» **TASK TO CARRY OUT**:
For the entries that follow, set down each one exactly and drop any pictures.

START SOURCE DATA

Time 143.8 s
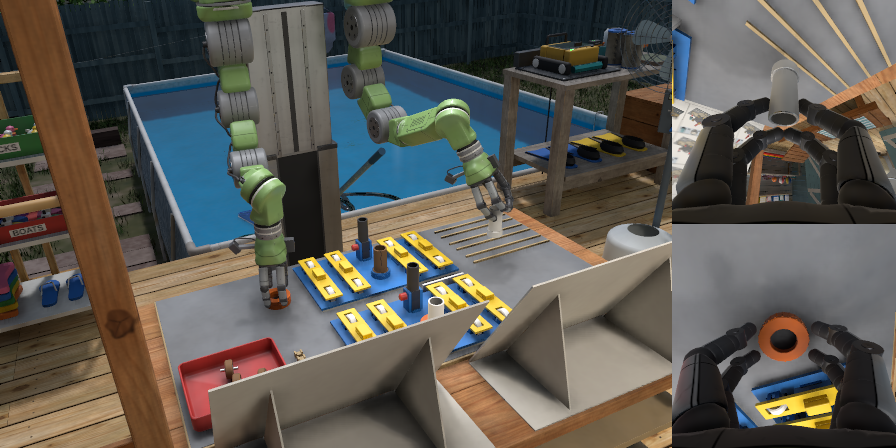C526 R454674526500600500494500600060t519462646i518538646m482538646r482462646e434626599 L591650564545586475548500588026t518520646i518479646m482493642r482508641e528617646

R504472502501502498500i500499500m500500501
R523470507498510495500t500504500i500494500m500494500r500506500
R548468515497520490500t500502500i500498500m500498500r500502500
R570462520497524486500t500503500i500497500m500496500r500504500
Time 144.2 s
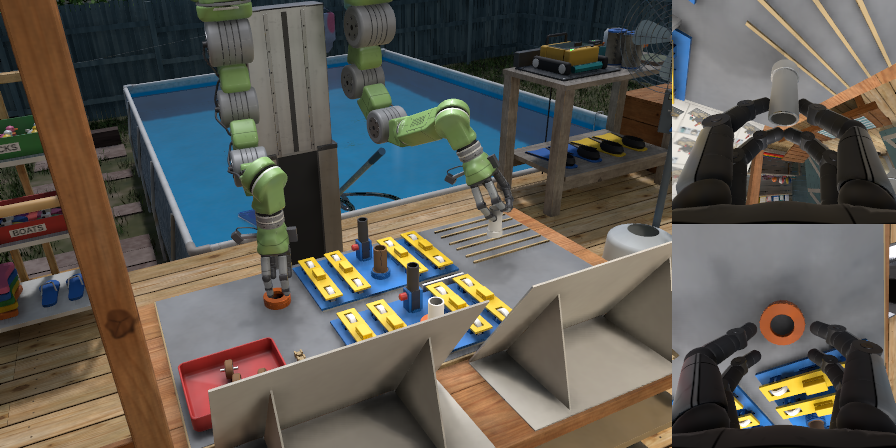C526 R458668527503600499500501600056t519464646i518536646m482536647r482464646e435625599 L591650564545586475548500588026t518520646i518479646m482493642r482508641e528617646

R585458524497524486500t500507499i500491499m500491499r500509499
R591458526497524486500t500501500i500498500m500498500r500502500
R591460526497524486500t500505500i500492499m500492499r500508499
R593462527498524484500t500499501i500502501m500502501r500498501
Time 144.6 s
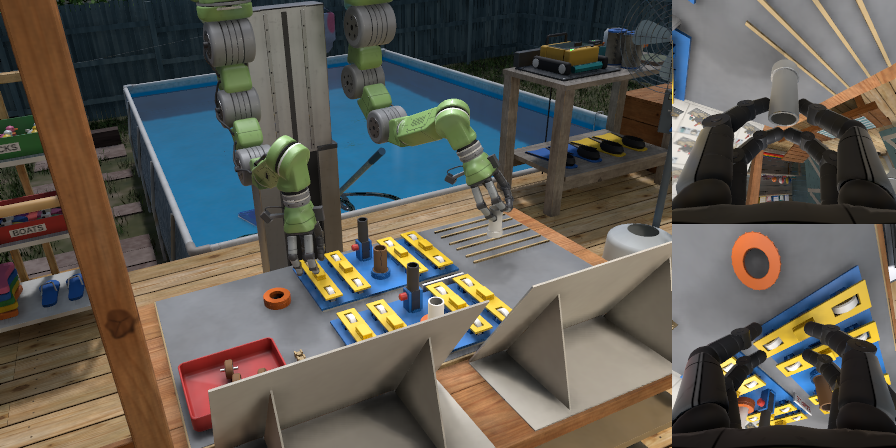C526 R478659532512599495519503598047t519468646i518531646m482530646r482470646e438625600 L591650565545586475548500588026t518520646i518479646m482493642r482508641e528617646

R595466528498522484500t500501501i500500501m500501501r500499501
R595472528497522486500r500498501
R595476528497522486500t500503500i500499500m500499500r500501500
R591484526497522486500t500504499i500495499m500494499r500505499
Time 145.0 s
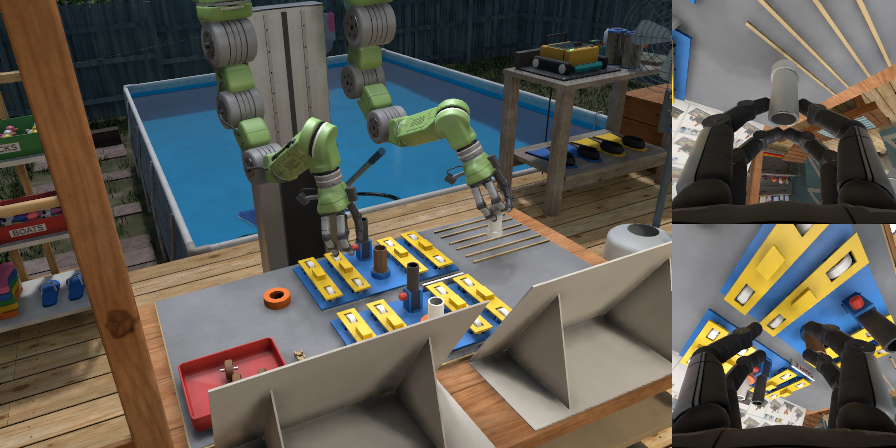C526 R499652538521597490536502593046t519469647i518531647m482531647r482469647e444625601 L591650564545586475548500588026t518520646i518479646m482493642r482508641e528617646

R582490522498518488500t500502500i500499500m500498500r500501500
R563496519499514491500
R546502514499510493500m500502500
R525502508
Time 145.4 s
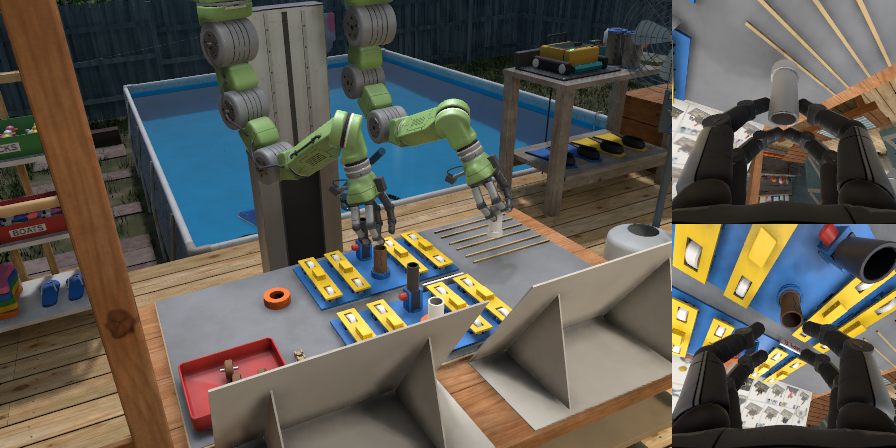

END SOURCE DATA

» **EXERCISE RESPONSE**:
Time 143.8 s
C526 R454674526500600500494500600060t519462646i518538646m482538646r482462646e434626599 L591650564545586475548500588026t518520646i518479646m482493642r482508641e528617646

R504472502501502498500i500499500m500500501
R523470507498510495500t500504500i500494500m500494500r500506500
R548468515497520490500t500502500i500498500m500498500r500502500
R570462520497524486500t500503500i500497500m500496500r500504500
Time 144.2 s
C526 R458668527503600499500501600056t519464646i518536646m482536647r482464646e435625599 L591650564545586475548500588026t518520646i518479646m482493642r482508641e528617646

R585458524497524486500t500507499i500491499m500491499r500509499
R591458526497524486500t500501500i500498500m500498500r500502500
R591460526497524486500t500505500i500492499m500492499r500508499
R593462527498524484500t500499501i500502501m500502501r500498501
Time 144.6 s
C526 R478659532512599495519503598047t519468646i518531646m482530646r482470646e438625600 L591650565545586475548500588026t518520646i518479646m482493642r482508641e528617646

R595466528498522484500t500501501i500500501m500501501r500499501
R595472528497522486500r500498501
R595476528497522486500t500503500i500499500m500499500r500501500
R591484526497522486500t500504499i500495499m500494499r500505499
Time 145.0 s
C526 R499652538521597490536502593046t519469647i518531647m482531647r482469647e444625601 L591650564545586475548500588026t518520646i518479646m482493642r482508641e528617646

R582490522498518488500t500502500i500499500m500498500r500501500
R563496519499514491500
R546502514499510493500m500502500
R525502508
Time 145.4 s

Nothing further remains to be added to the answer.